Step 5: Click Next button.
Step 6: Input NetBIOS name you’d like to set.
Step 7: Specify Database folder or Log folder and so on. It’s Ok to keep default if you don’t have specific requirements.
Step 8: Check the contents you configured and click Next button.
Step 9: Click Install button. After finishing it, System will restart automatically.
Step 10: After restarting System, logon name is changed as Domain name/ User name.
Step 11: It’s OK if logged in normally.
Join in Domain from Client host
Join in Active Directory Domain from Other Windows Client Hosts. This example is based on Windows 10.
Step 1: Open Network settings and then, select TCP/IPv4 and click Properties button.
Control Panel\Network and Internet\Network Connections
Change to DNS settings to refer Active Directory Host.

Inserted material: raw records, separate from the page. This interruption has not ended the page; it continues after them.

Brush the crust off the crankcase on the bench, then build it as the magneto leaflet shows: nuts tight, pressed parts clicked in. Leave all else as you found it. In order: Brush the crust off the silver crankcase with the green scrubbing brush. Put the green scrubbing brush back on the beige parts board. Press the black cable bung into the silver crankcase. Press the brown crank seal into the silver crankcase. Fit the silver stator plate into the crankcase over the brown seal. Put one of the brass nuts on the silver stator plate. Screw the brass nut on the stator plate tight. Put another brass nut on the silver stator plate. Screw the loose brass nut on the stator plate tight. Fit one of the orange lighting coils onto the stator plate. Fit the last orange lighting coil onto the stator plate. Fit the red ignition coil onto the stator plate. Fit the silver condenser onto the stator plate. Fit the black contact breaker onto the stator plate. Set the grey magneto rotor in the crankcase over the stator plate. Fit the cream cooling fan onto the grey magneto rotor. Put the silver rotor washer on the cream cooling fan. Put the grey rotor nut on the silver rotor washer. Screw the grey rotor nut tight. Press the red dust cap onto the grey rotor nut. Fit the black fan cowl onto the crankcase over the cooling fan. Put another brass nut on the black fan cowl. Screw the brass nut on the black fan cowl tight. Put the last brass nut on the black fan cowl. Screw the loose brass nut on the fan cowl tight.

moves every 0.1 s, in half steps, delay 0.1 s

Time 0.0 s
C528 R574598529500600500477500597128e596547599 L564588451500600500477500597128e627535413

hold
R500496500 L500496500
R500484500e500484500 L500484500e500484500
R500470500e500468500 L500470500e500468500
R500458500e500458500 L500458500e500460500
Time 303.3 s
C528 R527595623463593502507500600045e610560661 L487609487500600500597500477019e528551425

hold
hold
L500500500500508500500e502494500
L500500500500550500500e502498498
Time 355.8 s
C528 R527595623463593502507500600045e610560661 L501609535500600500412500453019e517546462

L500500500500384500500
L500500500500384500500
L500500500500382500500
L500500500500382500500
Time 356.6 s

Step 2: Open System and click Change settings link which is lower-right.
Step 3: Move to Computer Name tab and click Change button.
Step 4: Check a box Domain and input domain name and next, click OK button.
Step 5: Authentication is required, authenticate with a domain User in Active Directory.
Step 6: After successful authentication, Welcome message is shown like follows. Restart the Computer once.
Step 7: On the logon screen after restarting Computer, click another user to switch Domain user to logon. Authenticate with a Domain user you added.
Step 8: You have just Logon to Active Directory Domain.
Add User Accounts
Step 1: Run Server Manager and click Tools -> Active Directory Users and Computers.
Step 2: Right-Click Users on left tree and select New -> User.
Step 3: Input Username and Logon name for a new user.
Step 4: Set initial password for a new User.
Step 5: Check contents you set and click Finish button.
Step 6: A new user is just added.
Add Group Accounts
Step 1: Run Server Manager and open Tools -> Active Directory Users and Computers, next, Click with right button Users on left tree and select New -> Group.
Step 2: Input a Group name you’d like to add.
Step 3: A new Group is just added.
Step 4: For adding users in a Group,
Right Click the Group and Open Properties.
Step 5: Move to Member tab and Click Add button.
Step 6: Input a user you’d like to add to this Group and Click OK.
Step 7: Confirm the Properties of the user you added to the Group.
Add Organizational Unit
Step 1: Run Server Manager and open Tools -> Active Directory Users and Computers, next, right-Click your domain name on the left tree and select New -> Organizational Unit.
Step 2: Set any name for OU.
Step 3: A new Organizational Unit is just created.
Step 4: It’s possible to configure hierarchical design for Organizational Unit.
Add Computer Accounts
By default settings, if you don’t add Computer Accounts by yourself, Computers can join in Domain with common users rights who don’t have admin privileges. So if you’d like to limit authentication users when computers join to Domain, Add Computer Accounts beforehand.
Step 1: Run Server Manager and open Tools -> Active Directory Users and Computers, next, right-Click Computers on the left tree and select New -> Computer.
Step 2: Input a new Computer name. By default, the users when used for authentication to join in Domain are Domain Admins group users, but if you’d like to change it, it’s possible to change it on User or group field.
Step 3: A new Computer is just added.